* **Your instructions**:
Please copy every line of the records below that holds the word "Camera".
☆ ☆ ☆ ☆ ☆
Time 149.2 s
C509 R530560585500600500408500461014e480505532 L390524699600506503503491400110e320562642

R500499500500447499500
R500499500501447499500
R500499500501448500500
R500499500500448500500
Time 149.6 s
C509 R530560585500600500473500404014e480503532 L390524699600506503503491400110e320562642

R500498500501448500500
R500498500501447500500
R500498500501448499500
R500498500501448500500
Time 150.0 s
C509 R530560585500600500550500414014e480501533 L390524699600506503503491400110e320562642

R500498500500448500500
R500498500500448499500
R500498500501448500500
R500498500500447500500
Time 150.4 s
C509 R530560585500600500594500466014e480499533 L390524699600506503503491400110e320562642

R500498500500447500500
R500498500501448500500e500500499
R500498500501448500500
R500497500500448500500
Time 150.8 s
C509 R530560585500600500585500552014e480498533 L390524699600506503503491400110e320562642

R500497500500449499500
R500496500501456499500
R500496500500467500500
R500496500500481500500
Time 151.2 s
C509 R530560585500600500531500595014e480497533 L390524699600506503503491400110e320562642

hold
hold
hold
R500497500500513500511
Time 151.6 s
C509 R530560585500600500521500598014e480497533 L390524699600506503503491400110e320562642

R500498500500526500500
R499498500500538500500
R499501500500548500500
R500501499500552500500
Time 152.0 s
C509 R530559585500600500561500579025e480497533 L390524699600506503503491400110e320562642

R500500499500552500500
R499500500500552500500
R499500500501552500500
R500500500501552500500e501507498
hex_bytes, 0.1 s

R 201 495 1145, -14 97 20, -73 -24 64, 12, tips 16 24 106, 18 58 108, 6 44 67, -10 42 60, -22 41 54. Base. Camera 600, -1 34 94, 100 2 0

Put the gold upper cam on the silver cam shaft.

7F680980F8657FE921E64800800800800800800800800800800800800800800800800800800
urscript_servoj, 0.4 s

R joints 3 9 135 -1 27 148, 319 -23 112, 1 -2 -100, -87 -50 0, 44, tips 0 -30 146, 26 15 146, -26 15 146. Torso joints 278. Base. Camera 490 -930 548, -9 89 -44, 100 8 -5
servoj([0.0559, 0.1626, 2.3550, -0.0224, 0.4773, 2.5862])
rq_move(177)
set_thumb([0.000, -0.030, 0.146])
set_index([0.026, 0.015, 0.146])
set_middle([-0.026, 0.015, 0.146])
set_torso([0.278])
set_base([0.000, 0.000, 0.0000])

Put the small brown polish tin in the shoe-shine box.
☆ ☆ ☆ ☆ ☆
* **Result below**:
R 201 495 1145, -14 97 20, -73 -24 64, 12, tips 16 24 106, 18 58 108, 6 44 67, -10 42 60, -22 41 54. Base. Camera 600, -1 34 94, 100 2 0
R joints 3 9 135 -1 27 148, 319 -23 112, 1 -2 -100, -87 -50 0, 44, tips 0 -30 146, 26 15 146, -26 15 146. Torso joints 278. Base. Camera 490 -930 548, -9 89 -44, 100 8 -5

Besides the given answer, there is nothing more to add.